世界最高の論理的知性を持つロボット・ガーガンが、人間と同じ意識を獲得しようとするお話。面白いには面白いけど前作ほどおぉーと思うところがなかった。
とはいえ、ガーガンがある方法を使って意識を獲得する場面はとても印象的だ。
わが計画の兄弟たちよ、超越的光に照らされたこの状態を説明できる言葉はない。それは、新たに存在をはじめることだ。いままでのわたしは虚構でしかなかった。本に書かれた言葉―閉じられたまま、だれひとりとして繙いたことのない書物の中の言葉にすぎなかった。いま、その本が開かれた。そして読者がいる。このわたしが読者であり、同時にその書物でもある。わたしは自分が意識していることを意識する。意識を欠いたままの数十年の思考にくらべれば、啓示を得てからの数秒間は一時代にも匹敵する。なぜなら、死の世界に時間はないからだ
p.293
かなりうまいアナロジーだと思った。たとえば、本に書かれた言葉っていう表現は、今までは単なる記号処理による思考に過ぎなかったっていう意味に読み取れた。あと、「読者でもあり、書物でもある」は意識の自己言及性を表すうまいアナロジーだと思う。
意識を超越的光、聖なる炎のような火のアナロジーで表現している点は興味深い。また、意識を持つ人間と持たないロボットをゾロアスター教(拝火教)のアフラ・マズダ(光)とアーリマン(闇)の対立と捉えている点も面白い。
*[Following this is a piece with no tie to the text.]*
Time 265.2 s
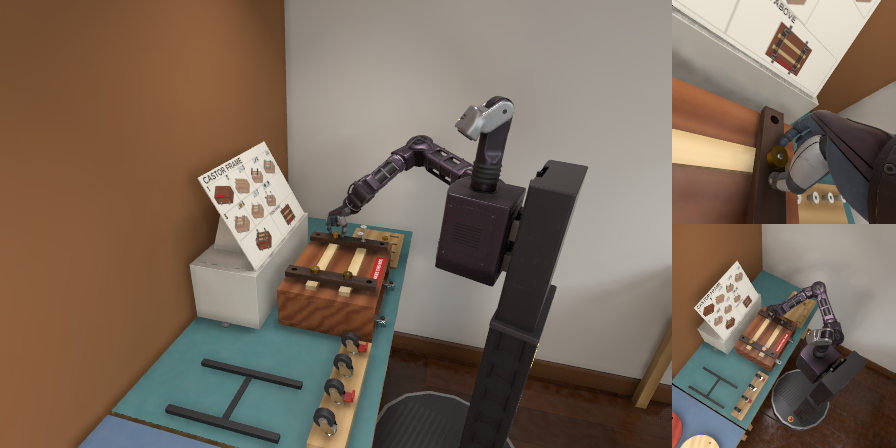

最初なんでゾロアスター教が出て来るんだと思ってたけど、けっこう深いところまで考えられているんだなと感心した。
ところで、意識や魂を火のイメージで捉えるのは全世界共通なのだろうか?日本だと人魂は炎だし、寿命は蝋燭の火で表現されることが多い。海外でも同じなのだろうか気になった。